Bringup Pkg Config Center Topology orchestration, parameter injection (API_KEY, Base_URL, tool allow-lists), and node launch configuration.
Library Pkg Pure Prompt / Code Contains code libraries or Skills without starting an independent node.

Package Management & Orchestration

tagentacle.toml: Lightweight Metadata Declaration

Each package root must contain a tagentacle.toml manifest:

[package]
name = "alice_agent"
version = "0.1.0"
description = "A conversational AI agent"
authors = ["dev@example.com"]

[entry_points]
node = "main:AliceNode"  # Exported Node class for CLI auto-loading

[dependencies]
python = ["openai", "tagentacle-py>=0.1.0"]

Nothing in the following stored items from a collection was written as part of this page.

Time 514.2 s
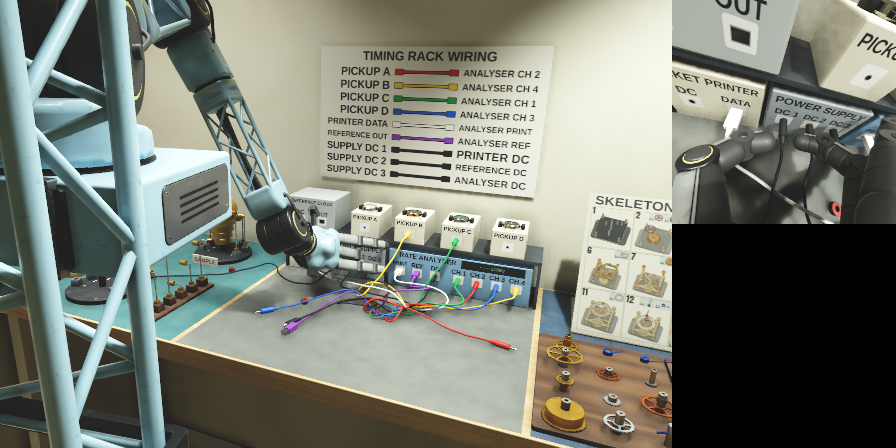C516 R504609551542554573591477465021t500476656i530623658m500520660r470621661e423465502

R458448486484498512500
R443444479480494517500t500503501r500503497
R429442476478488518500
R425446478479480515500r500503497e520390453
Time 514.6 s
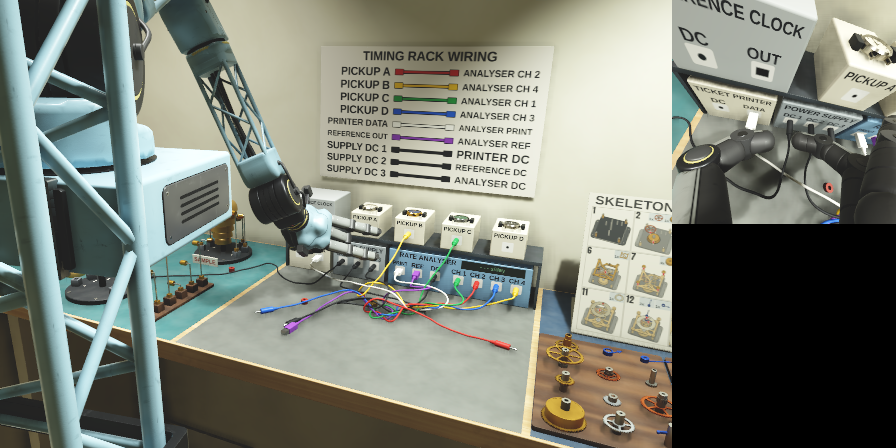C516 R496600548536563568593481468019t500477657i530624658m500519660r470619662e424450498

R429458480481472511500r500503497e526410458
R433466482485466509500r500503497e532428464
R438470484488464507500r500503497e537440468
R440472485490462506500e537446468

Bringup: Centralized Configuration & Topology Control

The Bringup Package serves as the system's "configuration center":

  • Topology Orchestration: Declare which nodes compose the system via configuration files.
  • Parameter Injection: Dynamically distribute API_KEY, Base_URL, and "tool allow-lists" at launch time.

Communication Flow

  • Topic (Pub/Sub): Real-time broadcasts, timeline updates, and streaming output (e.g., LLM response streams). Validated against JSON Schema.
  • Service (Req/Res): Inter-node RPC calls (e.g., Agent calling Inference Node for completion).
  • MCP (Streamable HTTP): Agents connect directly to MCP Servers via native MCP SDK HTTP client; tool calls bypass the bus. The bus only handles service discovery (/mcp/directory Topic).
  • Action (Planned): Long-running asynchronous tasks with progress feedback.

The Architecture Stack

┌─────────────────────────────────────────────────────┐
│  Application Layer (Nodes, Agents, MCP Servers)      │  ← iterates fastest
├─────────────────────────────────────────────────────┤
│  Tagentacle (Domain Shell / Middleware)               │  ← domain semantics
│  Topic Pub/Sub, Service RPC, /mcp/directory,         │     (syntax sugar with
│  Node identity, Lifecycle, TACL, Launch              │      real engineering value)
├─────────────────────────────────────────────────────┤
│  Linux (Kernel + Docker)                             │  ← "laws of physics"
│  socket, namespace, cgroup, filesystem, signals      │
└─────────────────────────────────────────────────────┘

The real risk is not "AI skips Tagentacle and uses Linux directly" — it's "another framework provides better semantic compression." This is why the Daemon should only implement mechanisms (IPC routing, process launch, container lifecycle), never policies (how to orchestrate, how to schedule) — mechanisms are stable, policies iterate with competition.